This is our family story or what the daily life of living with burns is like. I want to make sure you all know that each story is unique and the daily life for another child with burns and their family could be much different. There are many things to consider with burns; location on the body, severity of the burn, age of the child, etc. This is just our experience and we are by no means experts. We are simply learning as we go. I am hoping to share a bit of our story to help, support and educate others.
To see the first part of our story please read our first post here.
While in China, I had learned Cleo had very few limitations. She walked, ran, played and explored as a rambunctious two (almost three) year old would. It was obvious, by her gait, that there was weakness in her right leg and right side. She had learned to compensate for it and this did not hold her back. The surgeries she had received throughout the year while we waited to bring her home, gave her the freedom to grow. This is something we are eternally grateful for.
My husband and I visited Cleo’s International doctor the week of arriving home and began the process of exploring doctors and hospitals for her future treatment plan(s). This meant for some long days and quite a few doctor visits, but we felt it was necessary to find the best option for her. A huge provision for us was that we had a few options of highly accredited hospitals that specialize in treating burns within driving distance of our home. In the end, we decided upon Nationwide Children’s Hospital where we were able to keep all of her orthopedic and plastic surgery care within one hospital.
After we settled in, we were able to cooridinate and move forward with a treatment plan for her. We had learned through our orthopedic visits that she had scoliosis (perhaps caused by her side contracture), dysplasia of her right hip and muscle loss in her right leg. Her orthopedic surgeon prepared us that hip surgery was going to be a possibility some time over the next few years, although we were going to do our best to try and avoid that through less evasive options.
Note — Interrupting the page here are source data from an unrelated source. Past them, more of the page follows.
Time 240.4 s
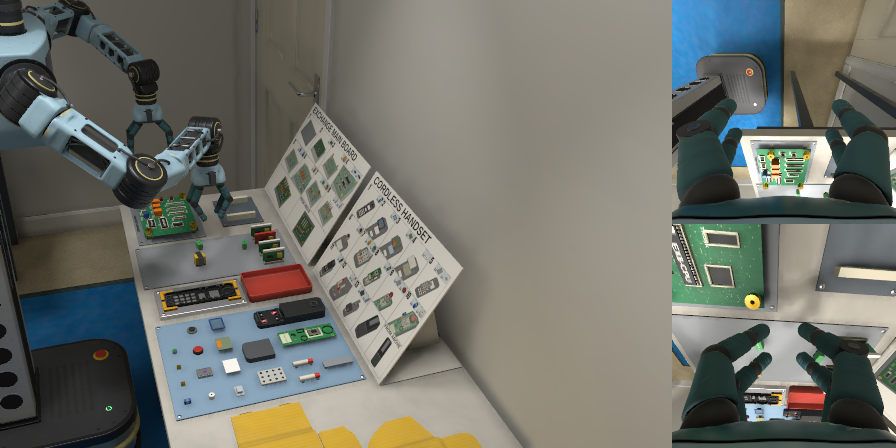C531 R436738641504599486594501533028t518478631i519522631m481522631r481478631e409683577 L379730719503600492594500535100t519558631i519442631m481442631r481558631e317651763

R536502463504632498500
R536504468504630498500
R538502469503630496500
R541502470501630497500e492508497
Our plastic surgery visits revealed that she had some areas of hypertrophic scarring and her newer grafting and donor sites were still healing. There were no immediate skin contracture releases needed, so we could allow for continued healing from the surgeries she had earlier in the year. Both her plastic surgeon and orthopedic surgeon were going to keep an eye on her through visits every three months. Additionally, she was fitted for pressure garments. These help with the scarring and she was to wear them full-time. To further help with the scarring, we were to apply lotion and massage the scarring daily. Finally, she was to visit PT 1-2 times a week. Our first year home was a whole lot about learning, loving, healing, strengthening and observing.
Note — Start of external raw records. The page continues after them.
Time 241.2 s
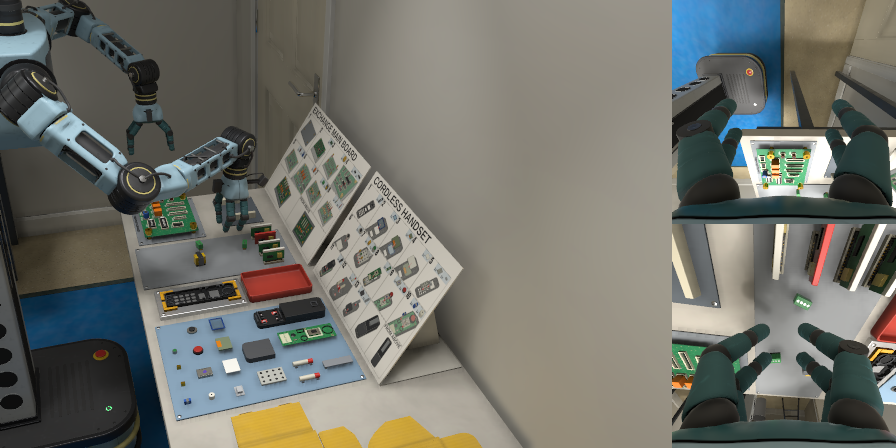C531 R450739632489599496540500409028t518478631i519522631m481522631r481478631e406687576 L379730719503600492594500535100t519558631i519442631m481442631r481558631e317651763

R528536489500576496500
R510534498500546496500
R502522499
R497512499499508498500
Since arriving home in January 2013, she’s had one contracture release surgery and a skin graft. The contracture release surgery required double leg castings, which left her legs immobile for 5 weeks. This was not the easiest for our little girl who is all about moving about independently! Dressing changes on the donor site were also challenging. However, she (and we) made it through it and after healing and more Physical Therapy. Cleo came out of it better than she went in. She is stronger and faster than ever. From this point on, we continue follow up visits every 6 months for monitoring her hip, leg, skin and scoliosis progress. Growth spurts are when we seem to notice changes, so we keep a diligent eye out for new contractures and gait changes during those times. She also continues Physical Therapy weekly and has lots and lots of playtime with her siblings (the best therapy in my opinion).
iphone photos of a recent trip to NCH to get adjustments noted for new pressure garments
(this usually takes 1-2 visits- one to get fitted and another to get adjustments if they don’t fit correctly)
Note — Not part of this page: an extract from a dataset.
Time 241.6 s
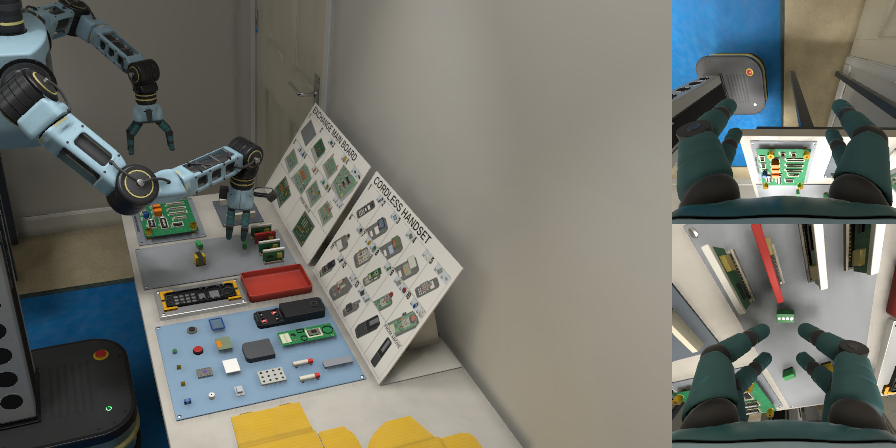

Other than surgery times, a few extra appointments and pressure garments, daily life is quite typical. She attends pre-school, swims, talks a lot, rides her bike, bosses around her brothers and sister, sings loudly, goes on nature walks to collect little things, talks a lot (did I say that already?), tells me I’m the best Mom in the whole wild west, laughs… you name it, she can do it. The whole bit above seems like a lot (and when we are in the midst of it, it is a lot) but those are chunks of time and then we get right back to the daily grind.
What we have learned throughout all of this is that her scars and orthopedic needs do not define her. Her strong willed personality, her intelligence, her humor, her witty personality, her laughter, her spunk, I could go on… These are the things that make her who she is. We do not hold her back and we don’t hide the scars. In the summer months or during swim times, when her scars become openly visible, people are naturally curious. We get plenty of stares and plenty of questions. We embrace them by letting the questions be asked and answering them the best we can and then we move on (and so do they). This is our normal. We have no idea what the future will bring and we are learning as we go, but one thing we know about our girl… she may be little, but she is mighty and her story remains in the hands of a creator who is so so good.
— guest post by Jessica
This child is amazing. My hero. I am proud to be her Grandmother.
What resources did you use to get information about burn care before you adopted your little one? We are hoping to adopt a child with severe burns and are currently researching.